Question

For each of the numbers \(a,\,b,\,c,\,d,\,r\) and \(s\) state whether the function whose graph is shown has an absolute maximum or minimum, a local maximum or minimum, or neither a maximum nor a minimum.

Short answer

The absolute minimum is at \(r\), absolute maximum is at \(s\), the local maximum is at \(c\) , and the local minimum is at \(b\), and \(r\). The graph has neither a maximum nor minimum is at \(a\), and \(d\).

Step-by-step solution

Definition for an absolute minimum and maximum

For any number \(c\) in the domain \(D\) of a function \(f\), \(f\left( c \right)\) is said to be the absolute minimum value of \(f\) on \(D\) if \(f\left( c \right) \le f\left( x \right)\) for all \(x\) in \(D\).

For any number \(c\) in the domain \(D\) of a function \(f\), \(f\left( c \right)\) is said to be theabsolute maximum value of \(f\) on \(D\) if \(f\left( c \right) \ge f\left( x \right)\) for all \(x\) in \(D\).

Definition for a local minimum and maximum

For any number \(c\) in the domain \(D\) of a function \(f\), \(f\left( c \right)\) is said to be thelocal minimum value of \(f\) if \(f\left( c \right) \le f\left( x \right)\) when \(x\) is near \(c\).
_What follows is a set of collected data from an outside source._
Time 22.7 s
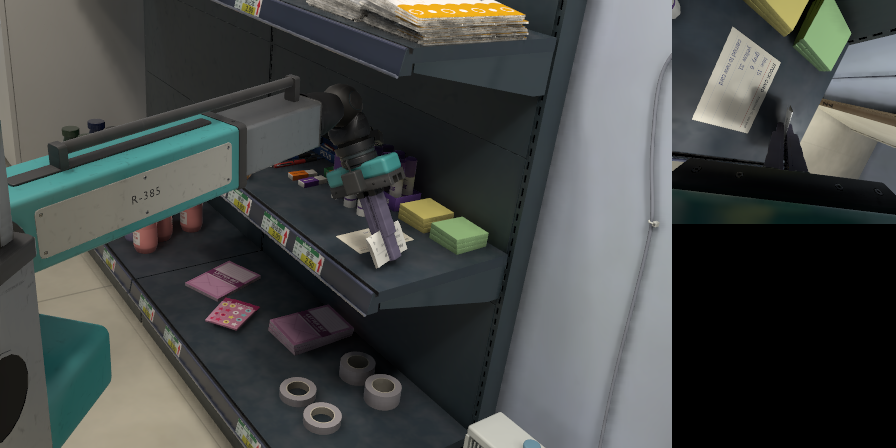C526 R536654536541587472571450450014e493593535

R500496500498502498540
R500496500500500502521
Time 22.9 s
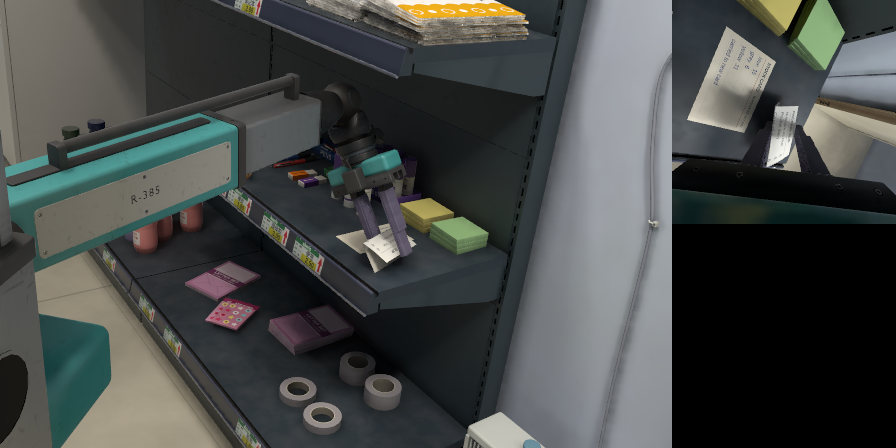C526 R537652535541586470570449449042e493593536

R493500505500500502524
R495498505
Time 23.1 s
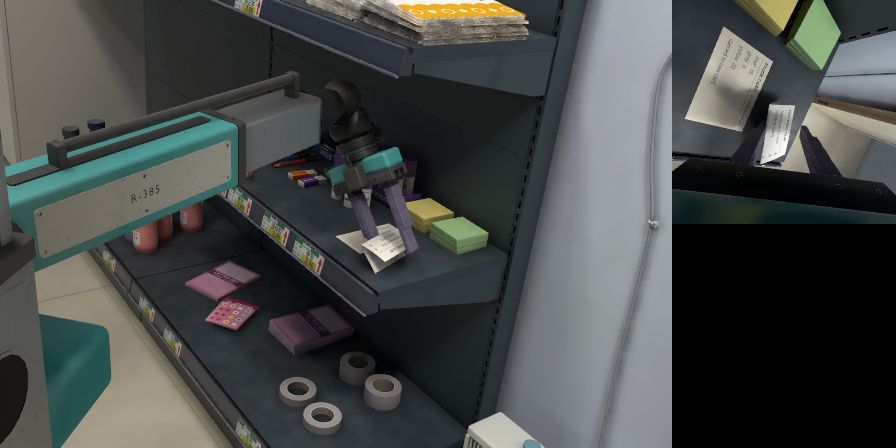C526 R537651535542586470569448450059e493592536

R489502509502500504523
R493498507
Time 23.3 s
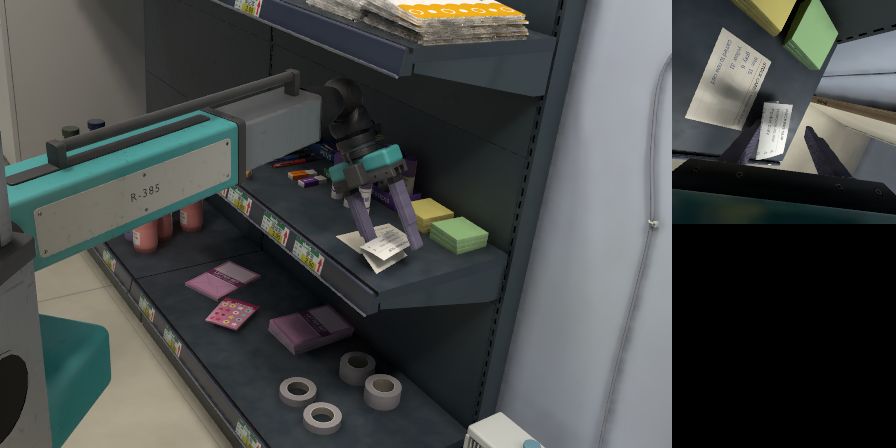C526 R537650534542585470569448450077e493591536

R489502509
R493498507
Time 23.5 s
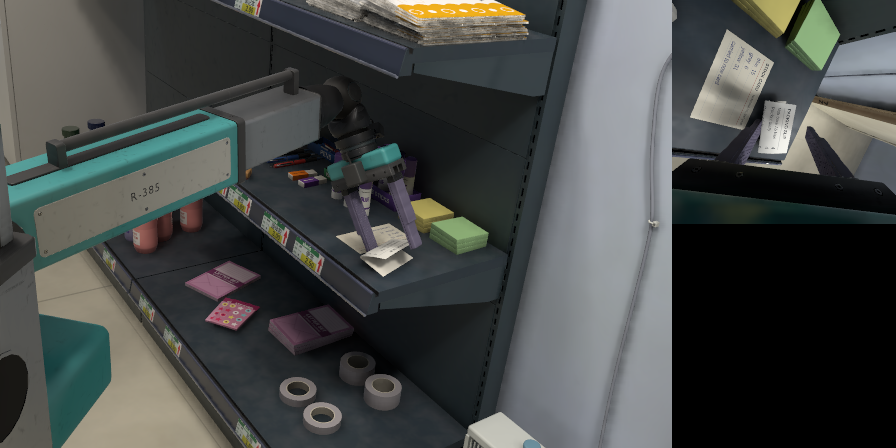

Any number \(c\) in the domain \(D\) of a function \(f\), \(f\left( c \right)\) is said to be the local maximumvalue of \(f\) if \(f\left( c \right) \ge f\left( x \right)\) when \(x\) is near \(c\).

Find the absolute minimum and maximum value

Consider a graph of the function \(f\left( x \right)\).

The point \(f\left( r \right)\) in the graph is the absolute minimum in \(f\left( D \right)\) where \(D\) is the domain because \(f\left( r \right) \le f\left( x \right)\) for all \(x\) in \(D\).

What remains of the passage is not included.